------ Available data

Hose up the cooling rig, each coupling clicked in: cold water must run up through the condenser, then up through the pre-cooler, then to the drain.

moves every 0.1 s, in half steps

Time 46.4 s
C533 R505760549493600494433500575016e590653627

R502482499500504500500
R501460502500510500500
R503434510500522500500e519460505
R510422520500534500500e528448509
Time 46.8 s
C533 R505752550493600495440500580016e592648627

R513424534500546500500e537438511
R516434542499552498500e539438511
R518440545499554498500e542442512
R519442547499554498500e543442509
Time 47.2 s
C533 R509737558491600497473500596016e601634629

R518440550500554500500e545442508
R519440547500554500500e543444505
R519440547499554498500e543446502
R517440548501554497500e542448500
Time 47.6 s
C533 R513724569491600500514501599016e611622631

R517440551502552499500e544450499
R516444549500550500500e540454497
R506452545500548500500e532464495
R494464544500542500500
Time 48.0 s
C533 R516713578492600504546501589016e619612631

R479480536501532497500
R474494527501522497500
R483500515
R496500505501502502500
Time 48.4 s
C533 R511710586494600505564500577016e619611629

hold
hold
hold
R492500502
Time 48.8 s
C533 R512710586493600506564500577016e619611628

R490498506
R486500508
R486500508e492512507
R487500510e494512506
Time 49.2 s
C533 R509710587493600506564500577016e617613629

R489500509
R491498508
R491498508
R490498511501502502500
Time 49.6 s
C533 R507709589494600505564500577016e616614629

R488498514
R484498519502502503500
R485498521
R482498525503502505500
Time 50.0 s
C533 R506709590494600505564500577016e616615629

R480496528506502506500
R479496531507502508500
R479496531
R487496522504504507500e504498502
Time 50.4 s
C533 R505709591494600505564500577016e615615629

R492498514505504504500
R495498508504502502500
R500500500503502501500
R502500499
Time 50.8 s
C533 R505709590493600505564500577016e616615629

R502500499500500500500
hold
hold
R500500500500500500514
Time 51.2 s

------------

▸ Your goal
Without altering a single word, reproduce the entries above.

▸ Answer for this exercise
Hose up the cooling rig, each coupling clicked in: cold water must run up through the condenser, then up through the pre-cooler, then to the drain.

moves every 0.1 s, in half steps

Time 46.4 s
C533 R505760549493600494433500575016e590653627

R502482499500504500500
R501460502500510500500
R503434510500522500500e519460505
R510422520500534500500e528448509
Time 46.8 s
C533 R505752550493600495440500580016e592648627

R513424534500546500500e537438511
R516434542499552498500e539438511
R518440545499554498500e542442512
R519442547499554498500e543442509
Time 47.2 s
C533 R509737558491600497473500596016e601634629

R518440550500554500500e545442508
R519440547500554500500e543444505
R519440547499554498500e543446502
R517440548501554497500e542448500
Time 47.6 s
C533 R513724569491600500514501599016e611622631

R517440551502552499500e544450499
R516444549500550500500e540454497
R506452545500548500500e532464495
R494464544500542500500
Time 48.0 s
C533 R516713578492600504546501589016e619612631

R479480536501532497500
R474494527501522497500
R483500515
R496500505501502502500
Time 48.4 s
C533 R511710586494600505564500577016e619611629

hold
hold
hold
R492500502
Time 48.8 s
C533 R512710586493600506564500577016e619611628

R490498506
R486500508
R486500508e492512507
R487500510e494512506
Time 49.2 s
C533 R509710587493600506564500577016e617613629

R489500509
R491498508
R491498508
R490498511501502502500
Time 49.6 s
C533 R507709589494600505564500577016e616614629

R488498514
R484498519502502503500
R485498521
R482498525503502505500
Time 50.0 s
C533 R506709590494600505564500577016e616615629

R480496528506502506500
R479496531507502508500
R479496531
R487496522504504507500e504498502
Time 50.4 s
C533 R505709591494600505564500577016e615615629

R492498514505504504500
R495498508504502502500
R500500500503502501500
R502500499
Time 50.8 s
C533 R505709590493600505564500577016e616615629

R502500499500500500500
hold
hold
R500500500500500500514
Time 51.2 s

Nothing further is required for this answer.